Real-World Implications for IT Pros
In practical terms, Performance Plus expands Azure’s storage playbook in a positive direction—especially for organizations that can’t (or won’t) pay for Ultra Disks, but need more oomph than Premium V1 provided. Databases, analytics, even struggling ERP systems will all benefit from the extra headroom.But, as ever, the devil is in the details:
- No in-place upgrade: Every migration is an opportunity for things to go sideways. Plan the move, test religiously, and buy your favorite sysadmin a coffee.
- No Azure Site Recovery: If site-to-site disaster recovery is non-negotiable, either architect around this, push your friendly Microsoft TAM for features, or stay on older disk types.
- One-way street: Once a disk is Performance Plus, it stays Performance Plus—like a tattoo, but with less street cred.
- Beware the throttle: As soon as you start pushing IOPS or bandwidth anywhere near your allocated limits, Azure’s “dynamic gentle throttling” kicks in, turning your cloud Ferrari into a family sedan. Monitor everything; trust nothing.
- VM matters, too: All the disk performance in the world won’t help if your VM can’t keep up. Always size disks and VMs together as a matched set.
- Cost/Benefit: For most, Performance Plus is “just right”—the Goldilocks of cloud storage for IOPS junkies who want value. But if you’re running something so latency-sensitive that every microsecond counts, pony up for Premium V2 or Ultra. Or maybe, just maybe, keep a beloved on-premises SAN on hand for critical workloads.

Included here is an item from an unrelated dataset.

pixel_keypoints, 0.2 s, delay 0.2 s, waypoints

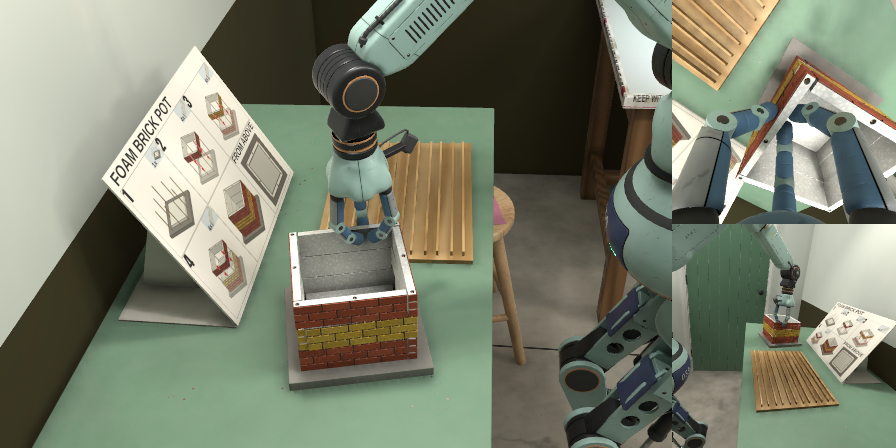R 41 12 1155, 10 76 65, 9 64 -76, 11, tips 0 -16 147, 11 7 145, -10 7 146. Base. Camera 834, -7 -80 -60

The Bigger Picture: Where Microsoft’s Storage Strategy Is Headed
Azure’s steady expansion of disk tiers—V1, V2, Ultra, now Performance Plus—reflects the cloud arms race to sweeten the enterprise deal. On-premises performance still tempts the hardcore, but the public clouds know that every doubled IOPS or streamlined migration removes one more excuse not to jump ship.The caveats are real, but so are the improvements. Microsoft is courting the high-I/O crowd with more flexibility than ever. But, if you want every last resilience bell and whistle (like ASR support), the advice remains: check under every menu option, ask around, and expect a few growing pains.
There's also the inescapable “cloud gravity” principle: moving large, latency-sensitive data in and out of Azure’s ecosystem remains a non-trivial affair. Optimizing inside the cloud gets easier every year, but you’ll want to keep tight controls on what triggers a wholesale migration or workload expansion.
Witty Wisdom: The Circle of Storage Life (Now With Plus)
At the end of the day, Azure’s new Performance Plus is a solid, if slightly imperfect, step forward—one that will quietly help those whose workloads were just starting to chafe against the old disk’s guardrails.Is this the last we'll see in Azure storage innovation? Absolutely not. The cycle will repeat: more tiers, more features, more acronyms. Each wave aimed at making the next swath of applications “cloud native”—until, one day, your most finicky database doesn’t even remember the difference between a SAN and a hyperscale VM.
For the skeptical IT pro, this is classic cloud: more performance, more complexity, and just enough caveats to make sure nobody gets too comfortable. But hey, at least now we can all rest a little easier, knowing that if the storage gods ever smile, they’ll do it with double the bandwidth… and just a hint of throttling.
Let’s just hope the next upgrade comes with a toggle switch—and maybe, just maybe, ASR support. If not, see you all in the change management war rooms, with our best-laid migration plans and, inevitably, a few grumpy end-users.
And so the Azure disk spins on—with a little more pep in its step, and a lot more performance in its tank.